They say if you want to know what’s going on, follow the money. But what if you can’t follow most of the money that affects your life? That’s the current reality when it comes to corporate disclosures.
If you communicate about a business, please answer:
How do you make money? in honest, cohesive, plain language. Do not cherry pick highlights with insider-speak and euphemisms. Do not leave out vast swaths of your revenue story. Show us the whole financial pie and what it’s made of in a way the people you impact understand.
Most companies don’t show us the money well. This undermines our collective wellness as we continue to incentivize harmful practices fueled by ill-informed decisions.
I will use a particularly terrible example—JBS, a large Brazilian meat company—to make the point. Lest I appear to be picking on them, I also randomly searched “award-winning ESG report” and took the first one that came up—Swiss “industrial corporation” (their words, not mine) Georg Fischer. It’s not much better so I’ll break that down, too.
Matereality asks: How does the company make its money?
I recently conducted a Matereality assessment on JBS. To apply a Matereality lens, we need information. The first question—What does the company say it does?—is about purpose. I journeyed into that dark cave of Matereality in last week’s post, Purpose Is As Purpose Does.

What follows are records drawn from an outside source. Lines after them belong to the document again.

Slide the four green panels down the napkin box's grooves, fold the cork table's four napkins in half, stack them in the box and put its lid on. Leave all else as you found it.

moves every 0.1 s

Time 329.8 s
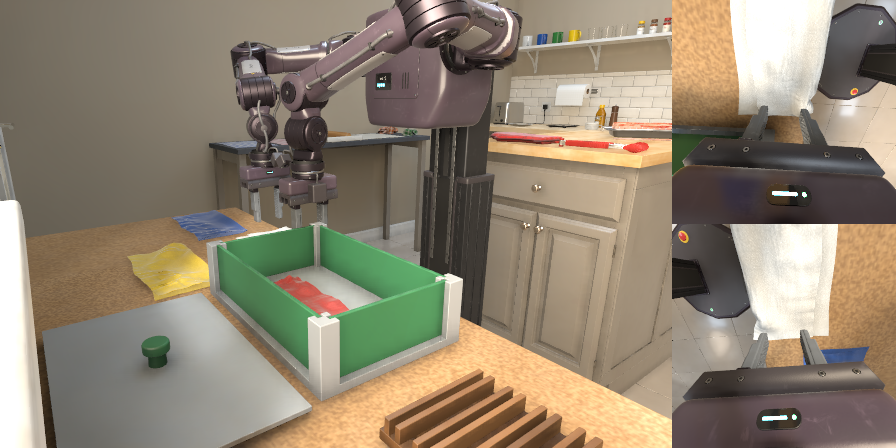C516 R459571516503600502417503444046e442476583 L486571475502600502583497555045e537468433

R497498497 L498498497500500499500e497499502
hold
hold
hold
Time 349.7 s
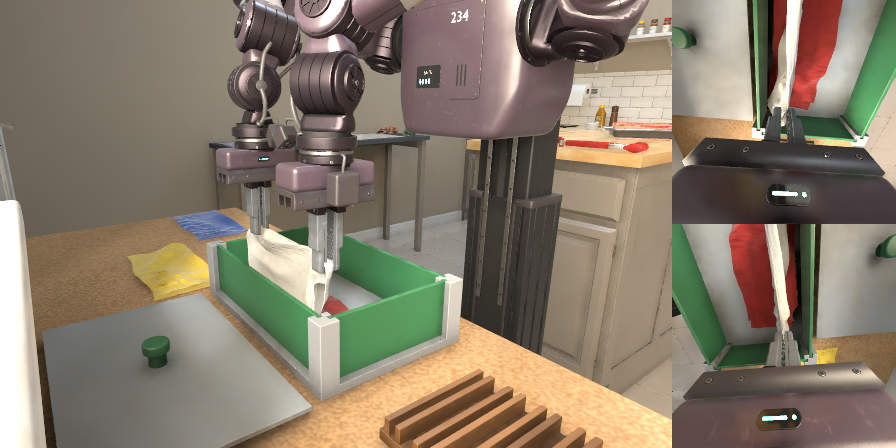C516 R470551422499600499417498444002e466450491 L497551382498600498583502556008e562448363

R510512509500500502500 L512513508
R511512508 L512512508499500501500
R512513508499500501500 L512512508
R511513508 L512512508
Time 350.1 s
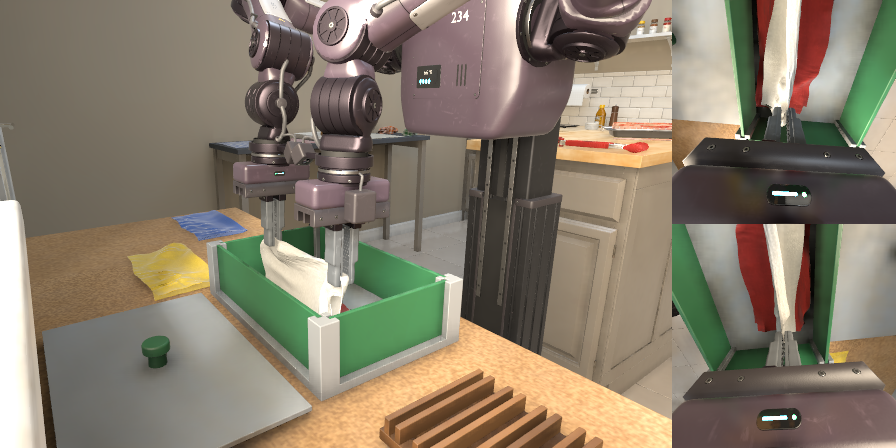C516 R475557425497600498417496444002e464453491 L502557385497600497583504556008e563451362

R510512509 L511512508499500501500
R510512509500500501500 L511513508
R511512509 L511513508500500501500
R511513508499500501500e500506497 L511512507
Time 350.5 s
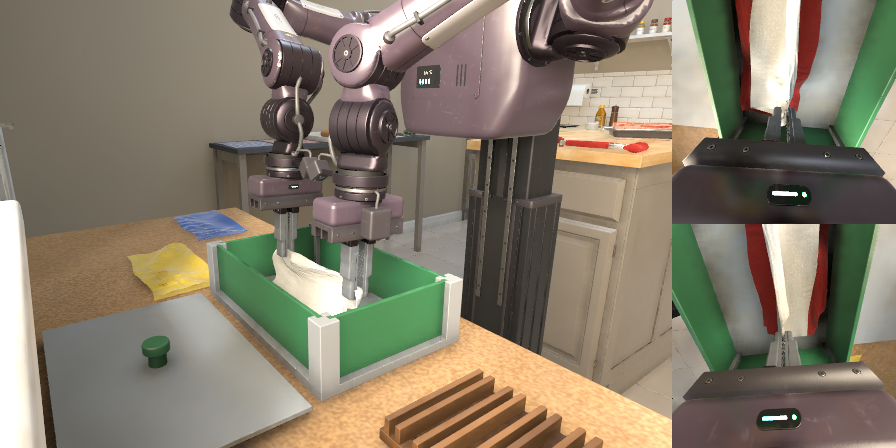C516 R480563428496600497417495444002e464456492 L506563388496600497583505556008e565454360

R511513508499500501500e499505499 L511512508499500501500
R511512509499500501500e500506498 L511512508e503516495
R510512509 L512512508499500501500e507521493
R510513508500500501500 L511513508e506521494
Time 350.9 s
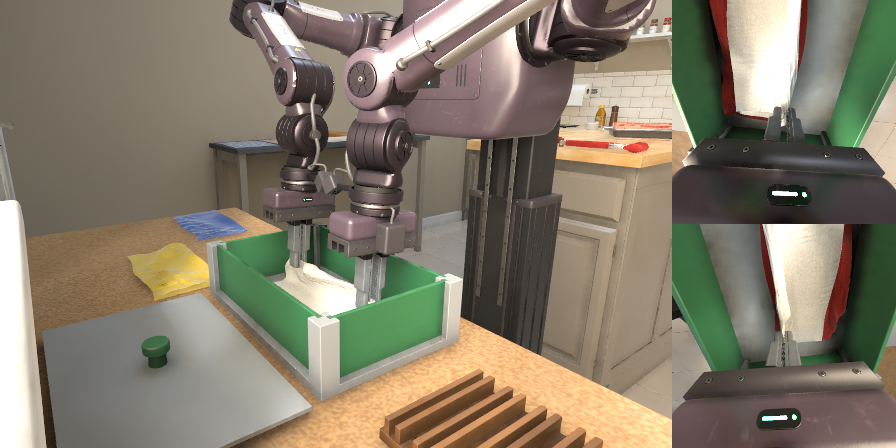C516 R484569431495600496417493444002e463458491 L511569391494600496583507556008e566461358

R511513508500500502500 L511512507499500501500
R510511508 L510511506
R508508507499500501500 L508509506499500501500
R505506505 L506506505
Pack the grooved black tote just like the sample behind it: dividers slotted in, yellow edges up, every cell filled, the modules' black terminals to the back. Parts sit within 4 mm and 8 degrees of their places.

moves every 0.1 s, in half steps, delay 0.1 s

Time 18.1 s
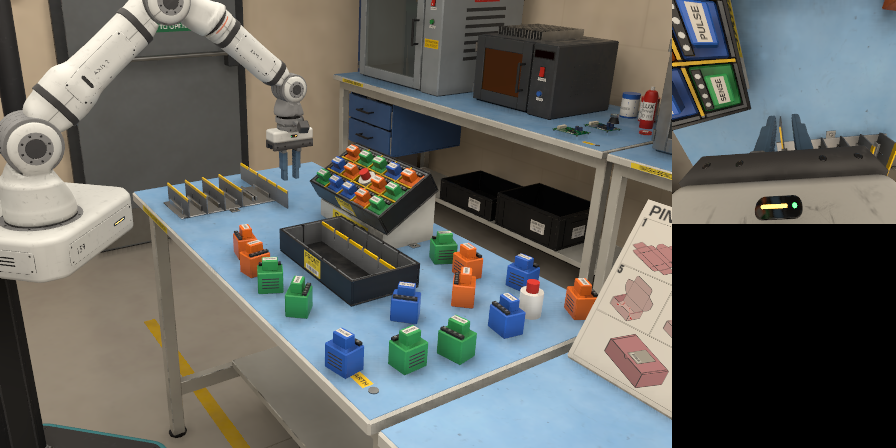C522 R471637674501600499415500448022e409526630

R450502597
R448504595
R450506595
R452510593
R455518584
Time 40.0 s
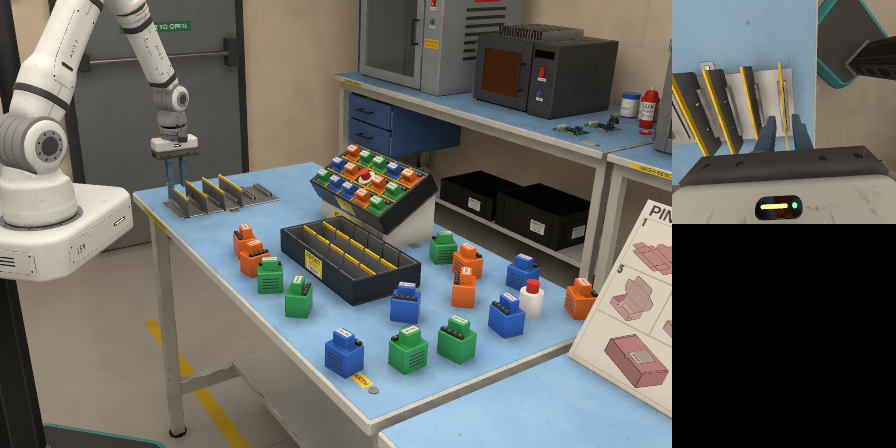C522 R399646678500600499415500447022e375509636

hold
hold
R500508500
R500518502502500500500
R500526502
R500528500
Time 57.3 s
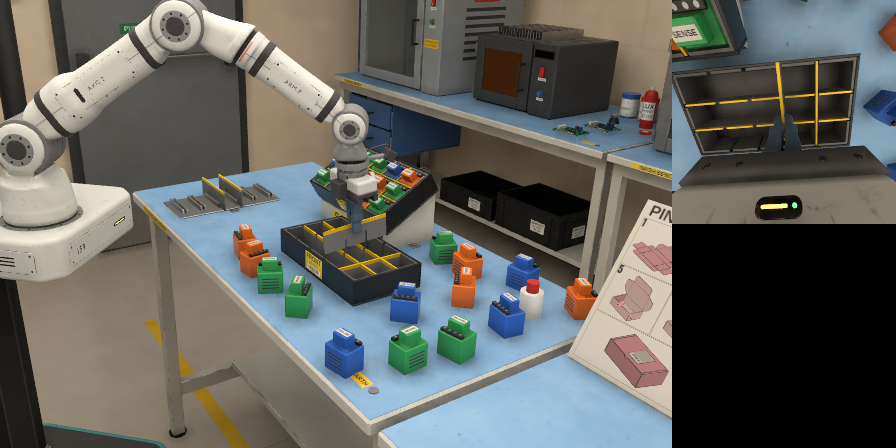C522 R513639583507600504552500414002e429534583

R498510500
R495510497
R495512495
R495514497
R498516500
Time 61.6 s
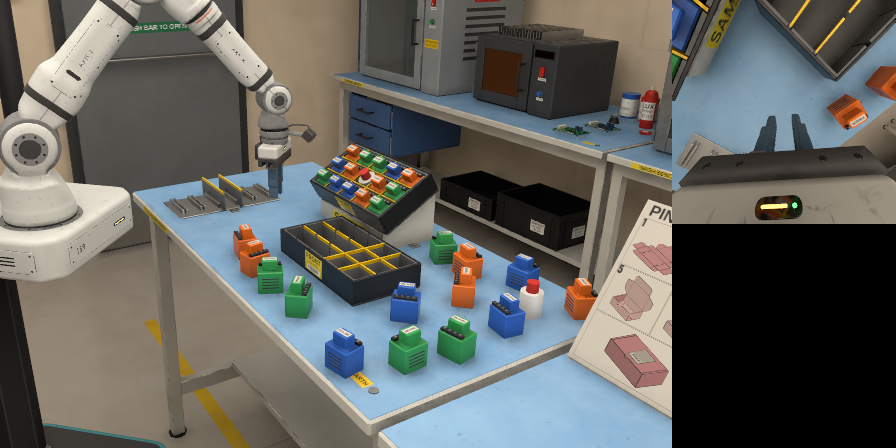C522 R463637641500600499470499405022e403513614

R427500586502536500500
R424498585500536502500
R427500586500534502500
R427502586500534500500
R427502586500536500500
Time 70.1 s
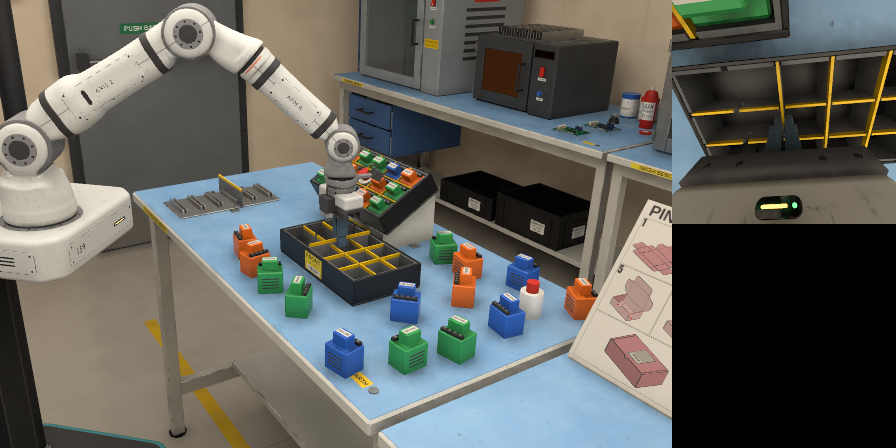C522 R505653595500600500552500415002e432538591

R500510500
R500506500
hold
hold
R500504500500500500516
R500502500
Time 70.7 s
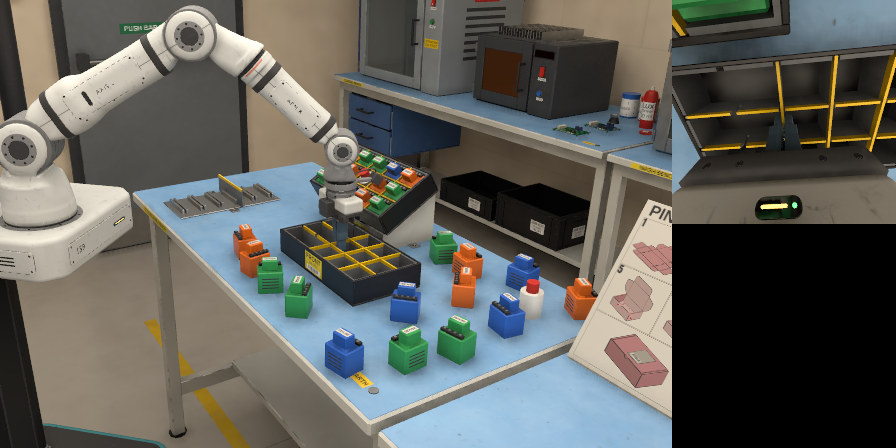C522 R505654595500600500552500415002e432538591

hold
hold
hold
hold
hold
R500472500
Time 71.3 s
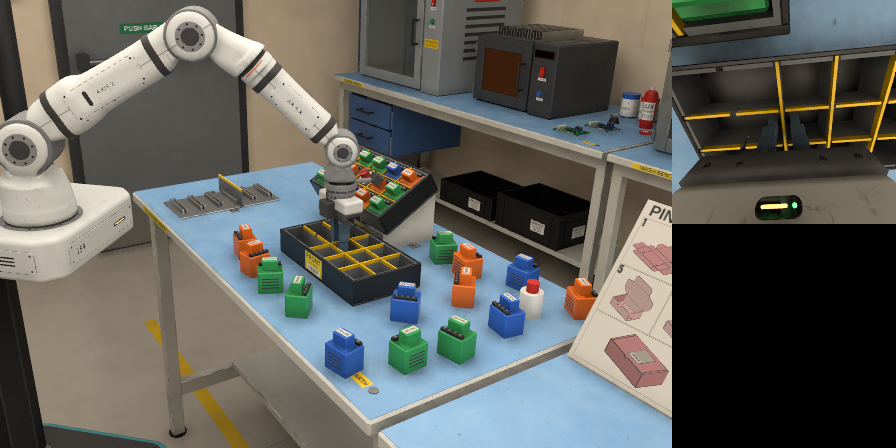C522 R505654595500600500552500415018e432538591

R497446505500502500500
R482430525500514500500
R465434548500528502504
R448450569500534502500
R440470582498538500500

Today I’ll delve into the second question: How does the company make money? This should be a simple question—there are rules and standards (like GAAP and IFRS) that shape financial disclosures. I don’t have the expertise to identify accounting irregularities, so I am going to assume companies have undergone the necessary review, that technically speaking, their disclosures are compliant.
I do, however, have the common sense required to notice when things lack sense. With distorted, nonsensical information, we’ll keep rallying behind an economy that is served by life—human and otherwise—even as it causes us collective harm.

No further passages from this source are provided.